As parents, we are responsible for making sure our children get proper nutrition, plenty of exercise, a good education, and so on. We read articles and books on all sorts of difficult parenting topics, including the modern problem of managing screen time. Some of these articles give us a glimpse into how the experts handle screen time with their own children. It can be a very tricky balancing act!

Case in point: my son is currently obsessed with learning Spanish using an app called Duolingo. Of course, I’m ecstatic that he wants to learn Spanish. We are already a bilingual Franco-American family, speaking mostly French at home, and now we are all “playing” Spanish on our iPhones and iPads. But I’m also worried about the amount of time this child would like to spend learning Spanish if left to his own electronic devices.
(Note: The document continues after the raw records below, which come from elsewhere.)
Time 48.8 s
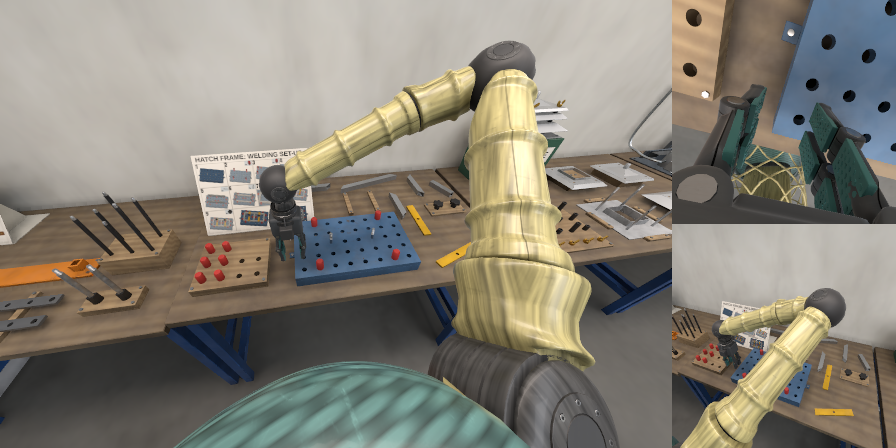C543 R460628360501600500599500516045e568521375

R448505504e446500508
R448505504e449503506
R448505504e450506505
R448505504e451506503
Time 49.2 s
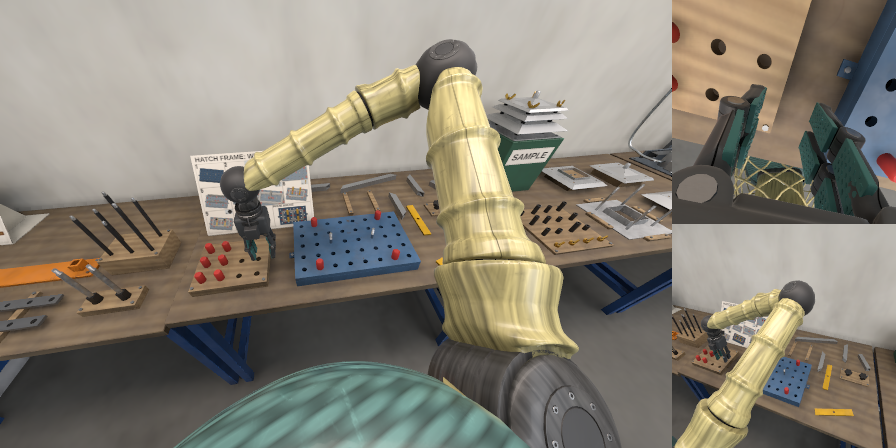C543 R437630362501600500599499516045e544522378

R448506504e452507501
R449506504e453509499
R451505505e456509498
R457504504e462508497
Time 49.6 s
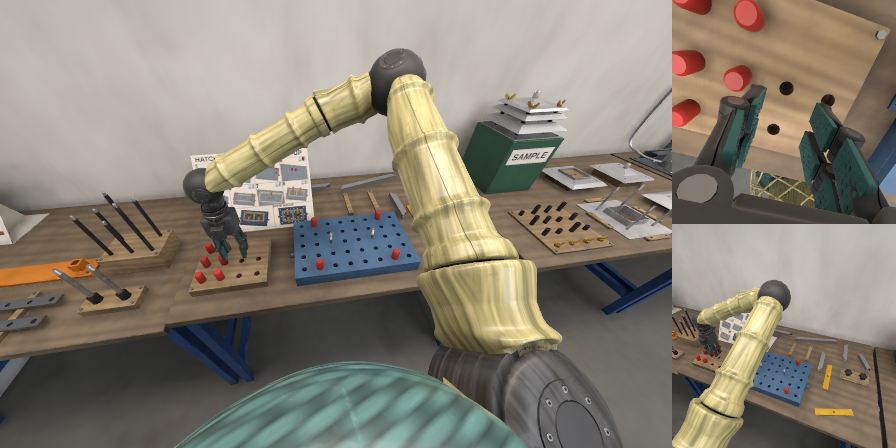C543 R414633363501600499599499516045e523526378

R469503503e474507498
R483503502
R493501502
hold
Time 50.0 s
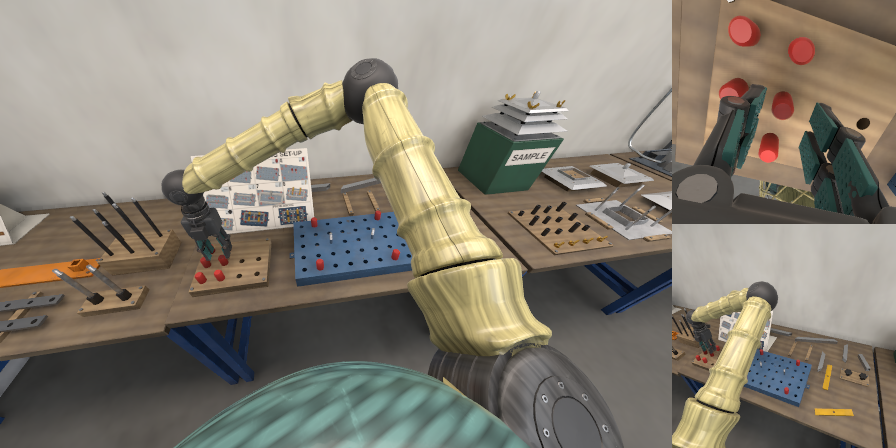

My son is almost six years old. He’s smart and curious and very passionate about whatever his interest of the month happens to be at any given moment. Right now it’s Spanish. He even confessed to me before bed one night that he has a hard time falling asleep because he’s thinking about Spanish. Fab has been reading Harry Potter with him before bed and said that he isn’t even listening to the story because he constantly interrupts with “papa, did you know…?” phrases about Spanish! I wish I could say I recognize myself not at all in this story, but he definitely follows in my footsteps on this one. My brain is constantly spinning about something, particularly when I am really into one big thing.
Like I said, it feels silly to complain about your kid being so eager to learn. But at the same time, if I let him follow his heart to it’s obsessive conclusion, he would spend every waking moment on the iPad making me help him with his Spanish lessons. Surely playing an educational game is better than games purely for entertainment, though, right? Or is it? That’s just the first of my questions as we settle into this new phase in our son’s development.

When a child has the lofty goal of learning a language, do the same screen time limits apply? Does educational screen time have the same effect on kids’ behavior as non-educational screen time? Are we discouraging his love of learning by refusing to let him spend his entire weekend learning Spanish on a tablet?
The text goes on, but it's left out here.